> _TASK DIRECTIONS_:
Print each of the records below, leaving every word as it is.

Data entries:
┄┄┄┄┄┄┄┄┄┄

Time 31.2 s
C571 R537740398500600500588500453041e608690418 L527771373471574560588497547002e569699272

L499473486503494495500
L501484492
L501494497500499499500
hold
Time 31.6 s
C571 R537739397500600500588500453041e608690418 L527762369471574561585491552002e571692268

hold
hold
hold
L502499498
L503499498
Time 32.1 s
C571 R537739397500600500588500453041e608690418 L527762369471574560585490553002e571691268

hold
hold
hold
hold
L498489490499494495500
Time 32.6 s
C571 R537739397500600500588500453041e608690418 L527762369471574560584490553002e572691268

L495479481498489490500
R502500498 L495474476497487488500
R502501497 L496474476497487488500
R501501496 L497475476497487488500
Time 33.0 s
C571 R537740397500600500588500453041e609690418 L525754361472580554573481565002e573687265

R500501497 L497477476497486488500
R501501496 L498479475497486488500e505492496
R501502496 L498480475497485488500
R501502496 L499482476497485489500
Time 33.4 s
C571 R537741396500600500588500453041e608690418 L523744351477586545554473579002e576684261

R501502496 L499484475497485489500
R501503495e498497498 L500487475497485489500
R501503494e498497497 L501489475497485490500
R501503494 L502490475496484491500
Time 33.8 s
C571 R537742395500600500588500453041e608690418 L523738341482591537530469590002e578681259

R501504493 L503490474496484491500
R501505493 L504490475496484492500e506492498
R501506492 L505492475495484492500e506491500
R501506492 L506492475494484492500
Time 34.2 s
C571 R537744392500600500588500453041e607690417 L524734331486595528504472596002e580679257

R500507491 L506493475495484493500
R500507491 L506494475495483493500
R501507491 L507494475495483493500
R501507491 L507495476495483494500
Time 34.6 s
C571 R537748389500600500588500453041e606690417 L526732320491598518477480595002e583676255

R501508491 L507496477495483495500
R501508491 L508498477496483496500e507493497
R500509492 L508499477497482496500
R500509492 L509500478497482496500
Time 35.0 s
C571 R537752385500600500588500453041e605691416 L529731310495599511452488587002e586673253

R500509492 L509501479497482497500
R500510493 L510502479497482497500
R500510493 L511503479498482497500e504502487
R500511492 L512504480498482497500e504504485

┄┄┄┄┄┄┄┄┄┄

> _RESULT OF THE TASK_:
Time 31.2 s
C571 R537740398500600500588500453041e608690418 L527771373471574560588497547002e569699272

L499473486503494495500
L501484492
L501494497500499499500
hold
Time 31.6 s
C571 R537739397500600500588500453041e608690418 L527762369471574561585491552002e571692268

hold
hold
hold
L502499498
L503499498
Time 32.1 s
C571 R537739397500600500588500453041e608690418 L527762369471574560585490553002e571691268

hold
hold
hold
hold
L498489490499494495500
Time 32.6 s
C571 R537739397500600500588500453041e608690418 L527762369471574560584490553002e572691268

L495479481498489490500
R502500498 L495474476497487488500
R502501497 L496474476497487488500
R501501496 L497475476497487488500
Time 33.0 s
C571 R537740397500600500588500453041e609690418 L525754361472580554573481565002e573687265

R500501497 L497477476497486488500
R501501496 L498479475497486488500e505492496
R501502496 L498480475497485488500
R501502496 L499482476497485489500
Time 33.4 s
C571 R537741396500600500588500453041e608690418 L523744351477586545554473579002e576684261

R501502496 L499484475497485489500
R501503495e498497498 L500487475497485489500
R501503494e498497497 L501489475497485490500
R501503494 L502490475496484491500
Time 33.8 s
C571 R537742395500600500588500453041e608690418 L523738341482591537530469590002e578681259

R501504493 L503490474496484491500
R501505493 L504490475496484492500e506492498
R501506492 L505492475495484492500e506491500
R501506492 L506492475494484492500
Time 34.2 s
C571 R537744392500600500588500453041e607690417 L524734331486595528504472596002e580679257

R500507491 L506493475495484493500
R500507491 L506494475495483493500
R501507491 L507494475495483493500
R501507491 L507495476495483494500
Time 34.6 s
C571 R537748389500600500588500453041e606690417 L526732320491598518477480595002e583676255

R501508491 L507496477495483495500
R501508491 L508498477496483496500e507493497
R500509492 L508499477497482496500
R500509492 L509500478497482496500
Time 35.0 s
C571 R537752385500600500588500453041e605691416 L529731310495599511452488587002e586673253

R500509492 L509501479497482497500
R500510493 L510502479497482497500
R500510493 L511503479498482497500e504502487
R500511492 L512504480498482497500e504504485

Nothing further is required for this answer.